39 For more on the Transfer Condition, see Robichaud and Wieland (2017: Ch. 16).

40 Upon closer inspection, it is unclear that the Transfer Condition is derivable from (I) and (II) without an assumption that reverses the necessity found in principle (I). That is, an agent being blameworthy for an unwitting act, such as prescribing the drugs, is necessary for that agent being blameworthy for the ignorance that the unwitting act is wrong. Such a principle seems necessary to derive the Transfer Condition from (I) and (II). Taking the right-to-left direction of the biconditional in (II) and this alternative necessity condition, plus performing a disjunctive syllogism, results in deriving the conditional found in the Transfer Condition. It is possible to endorse this alternative necessity principle or reject the Transfer Condition. This is to deny that blameworthiness for the unwitting act must trace to blameworthiness for a benighting act. I explore this approach later in the dissertation and allow original blameworthiness to terminate at blameworthiness for the unwitting act. It need not always inherit its blameworthiness from some other act that explains it or to which it can be traced. Wieland is the first to systematize these conditions, and it is unclear that many people have thought about the connections between (I) and (II) and deriving the additional conditions. It may turn out that all such conditions are not properly classified as orthodoxy. I thank Hanser and Hieronymi for urging me to consider the connections between (I) and (II) and the further conditions.

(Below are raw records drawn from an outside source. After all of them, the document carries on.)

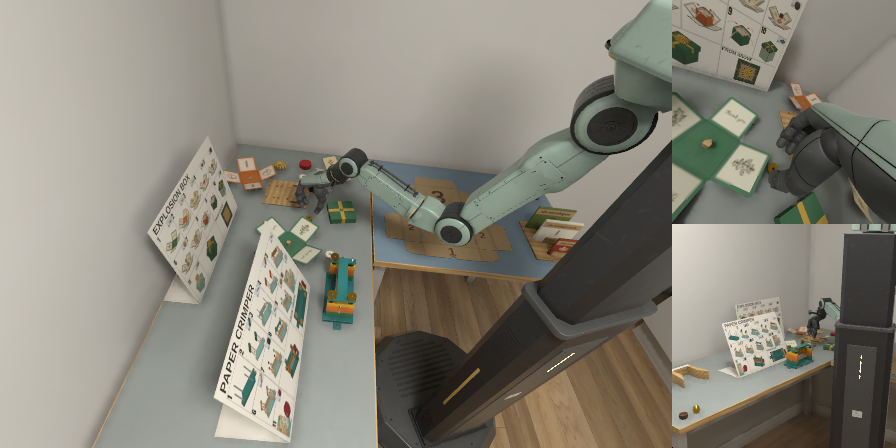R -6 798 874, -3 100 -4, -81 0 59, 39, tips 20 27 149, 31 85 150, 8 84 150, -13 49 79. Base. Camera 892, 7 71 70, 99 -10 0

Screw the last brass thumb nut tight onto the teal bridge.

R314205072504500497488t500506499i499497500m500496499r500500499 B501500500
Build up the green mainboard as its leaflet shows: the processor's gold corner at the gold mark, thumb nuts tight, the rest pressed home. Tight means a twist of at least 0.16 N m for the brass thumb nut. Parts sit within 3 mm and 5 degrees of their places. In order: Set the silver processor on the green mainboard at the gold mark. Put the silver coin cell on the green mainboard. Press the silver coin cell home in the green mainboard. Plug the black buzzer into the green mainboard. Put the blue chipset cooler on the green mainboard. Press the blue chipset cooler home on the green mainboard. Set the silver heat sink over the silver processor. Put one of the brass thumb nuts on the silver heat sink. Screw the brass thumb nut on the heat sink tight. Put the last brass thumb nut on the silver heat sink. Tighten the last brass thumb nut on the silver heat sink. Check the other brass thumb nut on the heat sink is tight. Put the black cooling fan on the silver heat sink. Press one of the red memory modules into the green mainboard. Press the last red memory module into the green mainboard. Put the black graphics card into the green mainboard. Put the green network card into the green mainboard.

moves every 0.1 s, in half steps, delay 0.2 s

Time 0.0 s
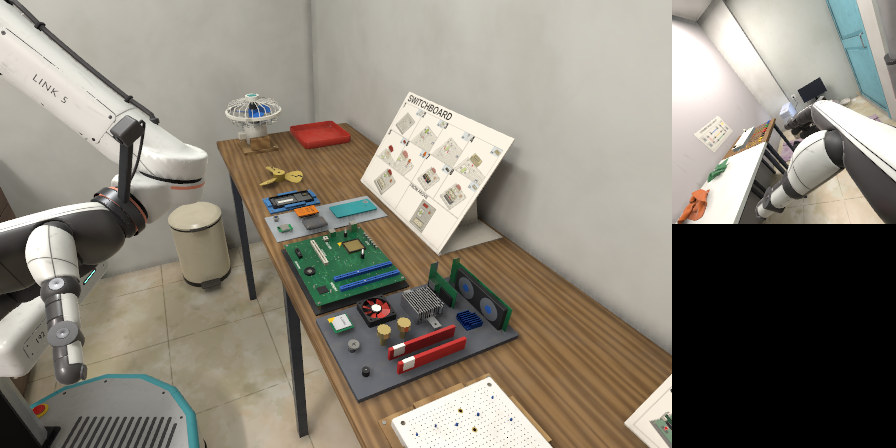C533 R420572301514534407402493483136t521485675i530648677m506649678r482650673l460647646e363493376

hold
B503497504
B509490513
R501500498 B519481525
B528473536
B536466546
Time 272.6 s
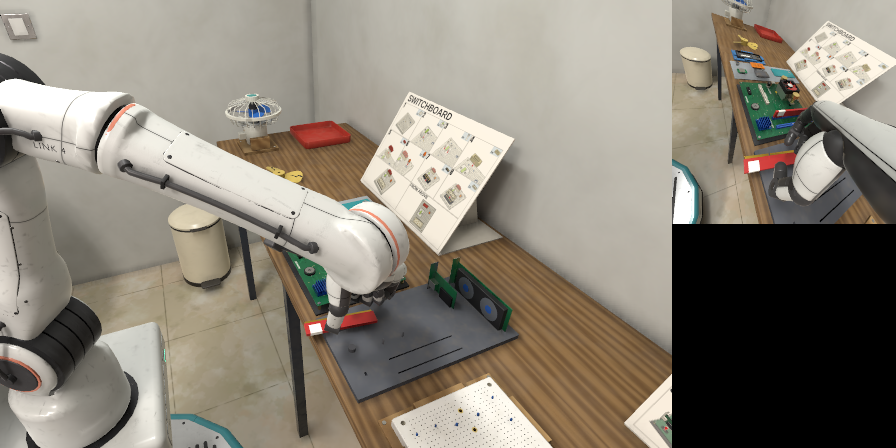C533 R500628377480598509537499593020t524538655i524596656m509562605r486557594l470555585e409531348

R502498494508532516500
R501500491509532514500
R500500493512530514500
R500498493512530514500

41 Using the left-to-right direction of the biconditional in (II) coupled with the conditional in (I) results in the conditional found in the Necessary Condition.

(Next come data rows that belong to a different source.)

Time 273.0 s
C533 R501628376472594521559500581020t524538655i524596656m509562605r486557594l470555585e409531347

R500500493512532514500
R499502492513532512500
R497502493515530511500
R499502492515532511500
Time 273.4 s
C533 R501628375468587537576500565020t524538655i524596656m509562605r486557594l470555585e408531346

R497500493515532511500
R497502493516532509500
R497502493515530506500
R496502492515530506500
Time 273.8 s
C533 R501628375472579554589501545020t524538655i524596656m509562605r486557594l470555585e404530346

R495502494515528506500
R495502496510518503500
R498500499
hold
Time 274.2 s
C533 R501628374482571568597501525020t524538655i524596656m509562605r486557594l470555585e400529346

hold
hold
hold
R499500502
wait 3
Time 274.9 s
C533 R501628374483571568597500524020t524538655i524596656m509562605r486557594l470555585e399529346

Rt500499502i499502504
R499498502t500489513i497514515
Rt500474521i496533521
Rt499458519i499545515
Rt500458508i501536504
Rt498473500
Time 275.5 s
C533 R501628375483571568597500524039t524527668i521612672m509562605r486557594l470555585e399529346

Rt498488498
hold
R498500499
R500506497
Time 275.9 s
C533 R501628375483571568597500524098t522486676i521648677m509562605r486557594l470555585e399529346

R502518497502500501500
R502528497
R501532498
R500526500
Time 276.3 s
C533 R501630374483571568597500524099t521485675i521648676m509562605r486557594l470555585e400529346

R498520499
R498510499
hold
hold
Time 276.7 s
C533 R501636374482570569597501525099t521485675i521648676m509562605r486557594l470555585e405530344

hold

The Parity Condition indicates that the above conditions all apply to factual ignorance and moral ignorance. Wieland notes that, “One rationale for parity is the existence of duties to inquire into factual and moral issues. If factual ignorance traces to failures to inquire into factual matters, why not think that moral ignorance traces to failures to inquire into moral matters?” (Wieland 2017a: 11).

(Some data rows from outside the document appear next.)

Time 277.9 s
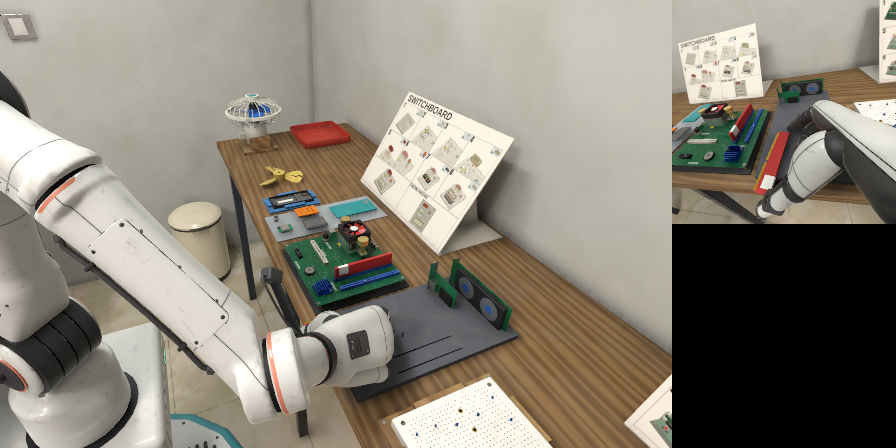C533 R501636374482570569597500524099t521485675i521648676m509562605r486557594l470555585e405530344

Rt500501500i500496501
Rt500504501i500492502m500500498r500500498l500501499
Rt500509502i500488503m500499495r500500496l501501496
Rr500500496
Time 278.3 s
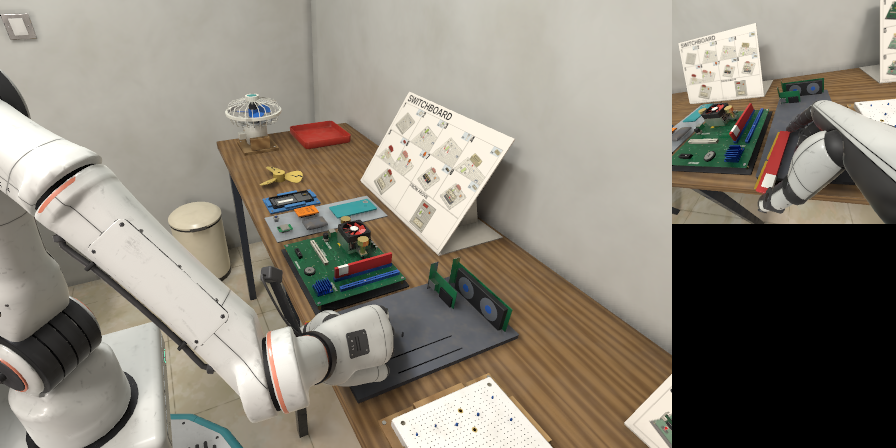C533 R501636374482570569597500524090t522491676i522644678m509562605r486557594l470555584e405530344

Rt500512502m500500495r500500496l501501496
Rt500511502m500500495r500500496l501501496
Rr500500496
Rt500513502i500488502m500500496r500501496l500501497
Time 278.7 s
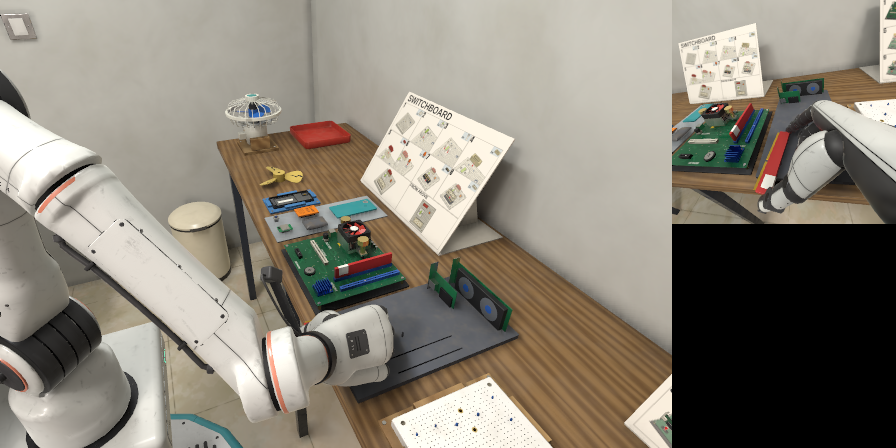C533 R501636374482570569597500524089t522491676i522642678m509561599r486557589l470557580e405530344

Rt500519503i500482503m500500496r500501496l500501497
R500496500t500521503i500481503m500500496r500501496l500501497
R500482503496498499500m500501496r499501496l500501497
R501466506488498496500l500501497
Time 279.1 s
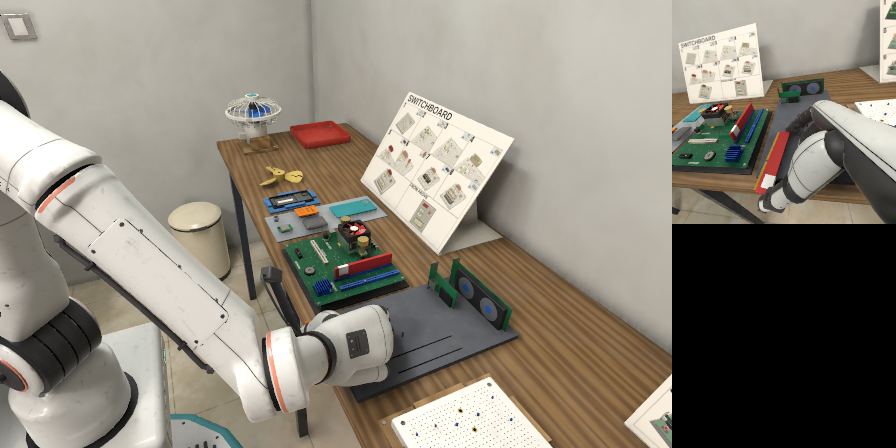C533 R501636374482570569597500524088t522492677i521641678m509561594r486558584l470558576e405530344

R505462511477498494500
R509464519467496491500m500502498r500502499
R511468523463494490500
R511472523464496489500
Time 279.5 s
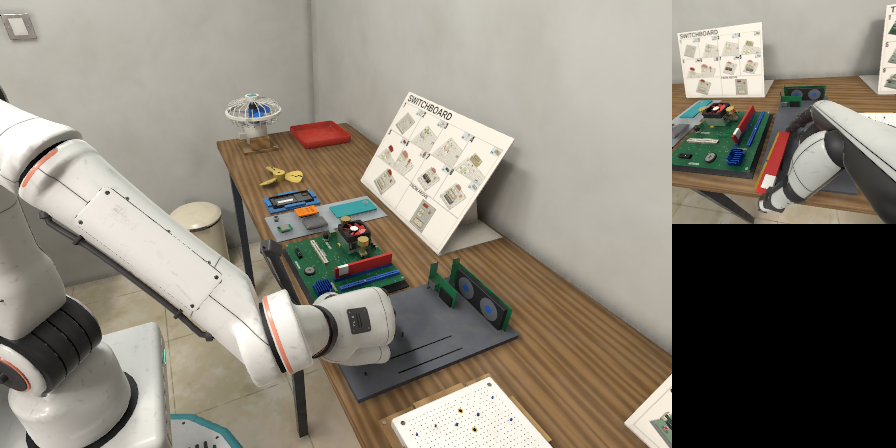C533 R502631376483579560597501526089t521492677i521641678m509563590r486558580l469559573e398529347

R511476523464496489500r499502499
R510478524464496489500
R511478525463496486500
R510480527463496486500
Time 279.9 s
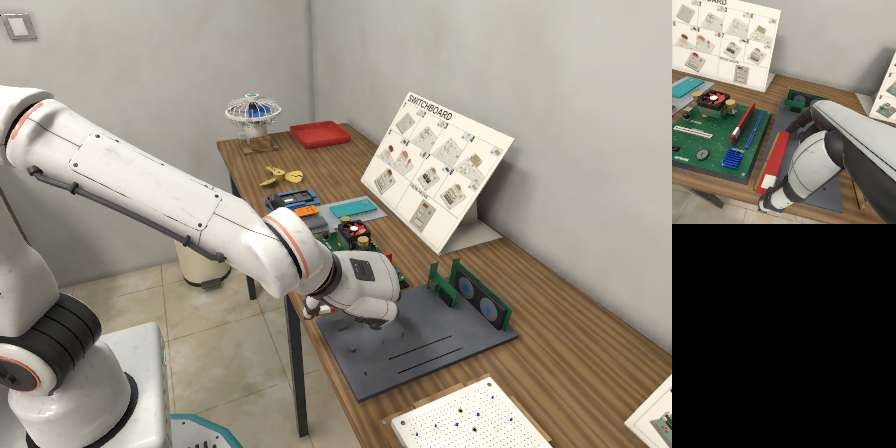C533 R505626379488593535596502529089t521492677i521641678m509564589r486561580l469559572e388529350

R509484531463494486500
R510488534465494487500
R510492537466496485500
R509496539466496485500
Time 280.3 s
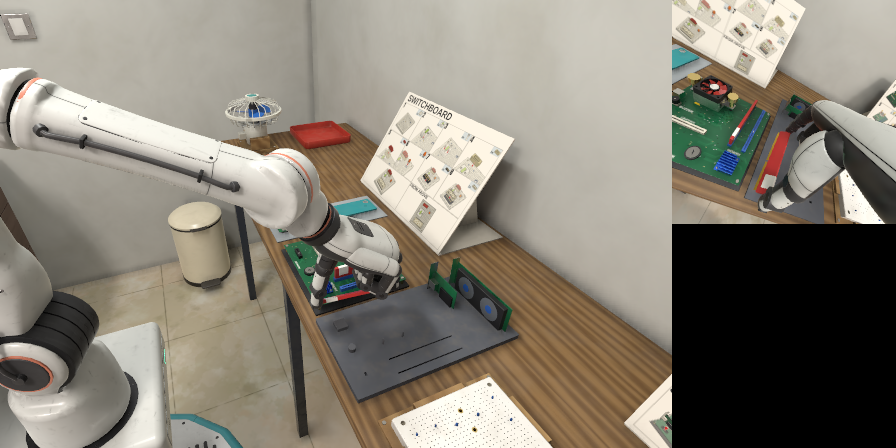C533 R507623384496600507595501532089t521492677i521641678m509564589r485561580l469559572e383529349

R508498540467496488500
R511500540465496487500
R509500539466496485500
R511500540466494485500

Lastly, the Responsibility as Accountability Condition indicates that all the conditions apply to the kind of responsibility referred to as accountability. On this understanding of responsibility, if an agent is blameworthy for a benighting act, then the agent could have reasonably been expected to have avoided performing the benighting act. Likewise, if an agent is blameworthy for an unwitting wrongful act, the agent could have reasonably been expected to have avoided performing the unwitting wrongful act. Recalling the slaveholder cases, “the slaveholder is blameworthy to the extent that she could reasonably have been expected to question her practices and, indeed, to stop them” (Wieland 2017a: 11). Responsibility as accountability tracks our reasonable expectations of the agent in light of the evidence the agent had (or could have easily had), the difficulty and complexity of inquiry and information gathering, and the pursuant difficulty of forming and revising beliefs.